Here is Kevin Crossley-Holland giving the 2013
Pearce Memorial Lecture; the 6th in the series. Kevin’s talk ‘Footprints
on the Grass’ was about gardens and children’s books. It left the audience
bowled over and silent at the end. Many will want to re-visit it and this can
be done as a download from the Philippa Pearce Memorial Lecture website.
However, it isn't gardens that I associate Kevin with, but myths and legends. We collaborated, back in 1992, on a book for the Simon & Schuster’s gift series. Norse Myths.
It was a big book with many illustrations and I had to do them at a difficult time of my life. I was moving out of the Mill House in Whittlesford which was, ironically, the next Mill up the river Cam from the one in Shelford where Philippa Pearce had lived in as a child. The move had to be delayed six months as I tried to meet my deadline.

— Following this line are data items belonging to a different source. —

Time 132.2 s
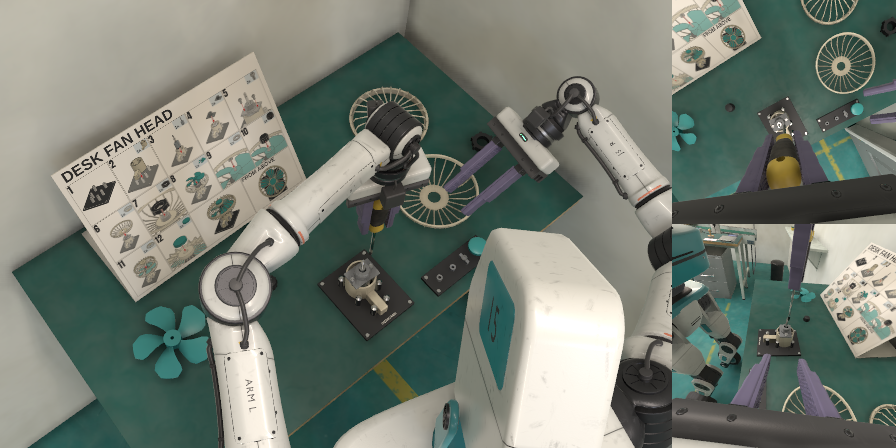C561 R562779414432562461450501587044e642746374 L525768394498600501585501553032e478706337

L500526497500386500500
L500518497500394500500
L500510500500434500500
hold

Looking again at the originals - here the pyre for Balder on Ringhorn - I’m reminded of what a tricky commission it was.
The stories were epic tales of monsters, giants, dwarfs and
men, all set in an Icelandic landscape. Kevin’s re-telling of these myths was
vivid, rhythmic and poetic –
‘The elves were there.
The dwarfs were there. And hundreds of frost giants and rock giants stood there
too, a great gang who had followed Hyrrokin out of Jotunheim. That was a vast
concourse, a mingling of mourners and the merely curious on the foreshore,
scuffing the strip of sand that never wholly belongs to earth or to sea.’
I remember being carried away by Kevin’s story telling which
could be very graphic and amusing:
‘Ymir was a frost
giant; he was evil from the first. While he slept, he began to sweat. A man and
a woman grew out of the ooze under his left armpit, and one of his legs
fathered a son on the other leg. Ymir was the forefather of all the frost
giants.’
I chose to illustrate Ymir the frost giant as Odin, Vili and Ve hoisted
his body onto their shoulders and carted it to the middle of
Ginnungagap.
There were many strange creatures to portray: spectres – ‘No sooner was [Balder] asleep than his
ghastly skull-guests crept forward yet again, monstrous forms intent on
snuffling out the light of him. He threshed and kicked. He called out and his
own shout woke him.’
-creatures with extra heads or legs. On the same spread as Balder and his skull-guests is Odin’s horse
with its eight legs:
‘Hel’s hound heard
Odin coming. The hair on Garm’s throat and chest was caked with blood and he
bayed from his cliff cave at the entrance to the underworld. Odin took no
notice. He galloped so hard that the frozen ground thrummed under Sleipnir’s
eight hooves, and he did not let up until he had reached Hel’s forbidding hall.’
These myths held the violence of the Viking imagination; Kevin
captured it in his words and I didn’t tone it down in my pictures:
‘Then Tyr slowly
lifted his right arm and put his hand in Fenrir’s mouth…. Fenrir snarled and
clamped his teeth; Tyr, bravest of the gods, twisted and cried out, unable and
able to bear such pain. The other gods laughed, they knew that Fenrir was bound
at last. They all laughed except Tyr: he lost his hand.’
Philippa, I remember was appalled at this
image – most unsuitable for British children – though Scandinavian children,
with more Viking in their blood, didn’t seem to mind it. I was appalled by something else. An error I spotted at proof stage. I'd painted a left hand and not a right hand in the wolf's mouth. I corrected it but Simon and Schuster did not make the alteration, despite the note below written by my editor indicating they needed to r-originate it.
So this is how it is in the published book. I wonder how many children have overcome their horror and spotted the mistake.
So this is how it is in the published book. I wonder how many children have overcome their horror and spotted the mistake.